Dasha Belous and Miguel Witzke Pereira hold each other’s forearms in a counterbalanced lean; Belous faces the camera, Pereira is seen from behind.
WHISTLE, Miguel Witzke Pereira ©MayraWallraff

Heart Rings

Whistle is a tender duet performed by choreographer Miguel Witzke Pereira with dancer Dasha Belous, through practices of sensitive physical listening. It was presented at Ballhaus Ost on 23 and 25 April 2026.

Rings of sound, drawn from the subjective experience of tinnitus, soar in loops, circling the theatre like a rogue, invisible eagle. Miguel Witzke Pereira’s skull drops and floats, spine snaking in lashes of flight. He moves in experiential response to the whooshing whistles, without attempting to represent perception. Dasha Belous stands upstage, head bowed, sharing in this at once sparse and dense environment: rushing, ringing particles entering, altering, and connecting us, agitating and soothing.

Together-apart, they move and are moved by the swelling space, without showing direct recognition of each other. Sound overwhelms in loops, and the performers’ vision seems to recede as primary sense, attention submerging deep within, expanding outward in willowy movement guided by inner bodily compasses. Waves spiral. Their sternums—heart space—undulate flows, and I feel my own ribcage empathetically respond.

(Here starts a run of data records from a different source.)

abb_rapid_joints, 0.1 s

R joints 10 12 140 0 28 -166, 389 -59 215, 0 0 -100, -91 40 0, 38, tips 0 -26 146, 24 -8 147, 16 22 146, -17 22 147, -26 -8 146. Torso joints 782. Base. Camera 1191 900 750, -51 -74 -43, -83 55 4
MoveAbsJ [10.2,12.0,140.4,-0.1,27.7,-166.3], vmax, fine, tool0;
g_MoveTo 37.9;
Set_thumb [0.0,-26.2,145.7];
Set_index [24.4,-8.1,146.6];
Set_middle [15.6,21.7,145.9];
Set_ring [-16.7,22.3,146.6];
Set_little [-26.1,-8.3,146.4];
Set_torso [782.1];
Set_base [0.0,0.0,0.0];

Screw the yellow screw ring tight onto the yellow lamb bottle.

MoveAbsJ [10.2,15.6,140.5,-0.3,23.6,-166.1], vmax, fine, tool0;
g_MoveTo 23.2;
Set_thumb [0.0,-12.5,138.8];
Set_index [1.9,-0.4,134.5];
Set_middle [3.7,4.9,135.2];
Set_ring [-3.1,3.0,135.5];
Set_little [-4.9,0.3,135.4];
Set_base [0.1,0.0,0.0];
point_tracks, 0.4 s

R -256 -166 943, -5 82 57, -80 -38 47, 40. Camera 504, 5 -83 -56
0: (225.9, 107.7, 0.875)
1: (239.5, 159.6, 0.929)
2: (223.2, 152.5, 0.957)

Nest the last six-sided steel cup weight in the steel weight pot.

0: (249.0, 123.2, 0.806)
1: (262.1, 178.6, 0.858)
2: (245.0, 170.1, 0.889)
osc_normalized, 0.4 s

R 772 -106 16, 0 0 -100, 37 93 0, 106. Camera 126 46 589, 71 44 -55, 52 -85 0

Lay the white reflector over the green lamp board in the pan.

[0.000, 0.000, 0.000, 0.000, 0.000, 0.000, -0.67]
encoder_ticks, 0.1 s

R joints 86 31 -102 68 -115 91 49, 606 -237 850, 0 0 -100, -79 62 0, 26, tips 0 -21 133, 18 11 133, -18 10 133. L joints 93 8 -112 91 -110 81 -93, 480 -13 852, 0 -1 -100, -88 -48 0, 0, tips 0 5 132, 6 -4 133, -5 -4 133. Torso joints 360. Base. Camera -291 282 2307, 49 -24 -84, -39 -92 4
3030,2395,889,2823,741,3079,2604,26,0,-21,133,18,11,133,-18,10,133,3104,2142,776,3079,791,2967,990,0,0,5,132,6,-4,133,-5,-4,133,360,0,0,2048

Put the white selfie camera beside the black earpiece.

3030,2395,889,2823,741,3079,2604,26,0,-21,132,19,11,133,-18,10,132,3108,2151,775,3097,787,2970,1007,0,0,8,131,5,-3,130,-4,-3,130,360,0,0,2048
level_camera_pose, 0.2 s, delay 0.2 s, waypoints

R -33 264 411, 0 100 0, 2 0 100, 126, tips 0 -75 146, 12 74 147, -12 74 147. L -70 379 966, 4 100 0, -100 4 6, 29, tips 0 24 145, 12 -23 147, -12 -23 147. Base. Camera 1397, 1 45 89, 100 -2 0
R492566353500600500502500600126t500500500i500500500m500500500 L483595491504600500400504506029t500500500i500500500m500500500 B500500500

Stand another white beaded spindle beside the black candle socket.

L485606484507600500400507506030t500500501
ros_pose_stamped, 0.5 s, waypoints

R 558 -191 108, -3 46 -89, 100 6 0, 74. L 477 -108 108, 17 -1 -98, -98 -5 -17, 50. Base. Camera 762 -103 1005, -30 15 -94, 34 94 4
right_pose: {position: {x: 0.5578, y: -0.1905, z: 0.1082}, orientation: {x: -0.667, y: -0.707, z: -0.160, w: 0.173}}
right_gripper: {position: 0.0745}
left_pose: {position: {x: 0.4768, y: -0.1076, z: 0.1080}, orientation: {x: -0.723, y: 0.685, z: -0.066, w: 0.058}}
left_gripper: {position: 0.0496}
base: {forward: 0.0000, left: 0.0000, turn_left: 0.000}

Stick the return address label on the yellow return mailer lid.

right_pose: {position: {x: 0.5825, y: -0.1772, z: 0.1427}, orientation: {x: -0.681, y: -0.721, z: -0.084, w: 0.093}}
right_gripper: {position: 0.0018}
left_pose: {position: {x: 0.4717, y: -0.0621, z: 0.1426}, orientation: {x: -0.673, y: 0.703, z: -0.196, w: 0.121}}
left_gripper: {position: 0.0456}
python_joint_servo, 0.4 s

Witnessing these powerfully vulnerable bodies wayfinding through raw, supple states of presence, without forced affect, feels like the hypnic stages of early sleep. We drift and revive, through deep, fast immersions in intensities, building and sinking. As these stimuli loop, a swinging lullaby takes over, weaving a safe cradle of vibrating motion to rest in.

Dasha Belous stands upstage left, looking down; Miguel Witzke Pereira is downstage on all fours, weight anchored through his hands.

©MayraWallraff

Their hands lightly trace patterns before their heads and torsos. I see the vertical and horizontal axes of a crucifix, and understand these outlines as abstract manifestations of bodies in process: producing images like cloud shapes, in which one might find different, ever-appearing and fading memories and narratives.

Their responsive bodies drop and spread, over and over; knees splay on the floor, chests open. With their costumes (metal-studded, printed T-shirts and denim), I see images of the 1990s: rock stars, Grease Lightning, raves. These passing visions are made in me, perceiving figures of thought, images and memories, rather than intentionally produced by the work.

In a Lacanian sense, the dancers offer what they don’t have to those who don’t want it. By not wanting it, I mean: I love it. I don’t attach to what my attention, produced with and through their dancing, brings up; I let the feelings and formations pass, letting go into the enveloping scene, staying with their process as we all transform. Unimposing and generous, their absorption engulfs me in their sensing bodies that have, through saturation, lost—and are (for now) freed from—dominant modes of perception.

Pereira and Belous perform variations of counterbalance, gripping each other’s arms, falling back into circling space. I’m reminded of Trisha Brown’s Leaning Duets I (1970), and Slomo, the iconic rollerblader gliding on one leg on San Diego’s Pacific Beach. They are each other’s grounded counterthrust: soft anchors for connected release.

Their dancing, graceful and fierce, opens to a multiplicity of arrangements and dynamics: planetary movements, sound waves, strangers and companions on a dance floor, channels for disparate memories. I’m grateful for a work that I feel with; one that offers the opportunity to witness and share in states of becoming through the strange gift of live performance in the theatre, its temporary, collective, suspended gathering.


WHISTLE by Miguel Witzke Pereira was presented on 23 and 25 April 2026 at Ballhaus Ost.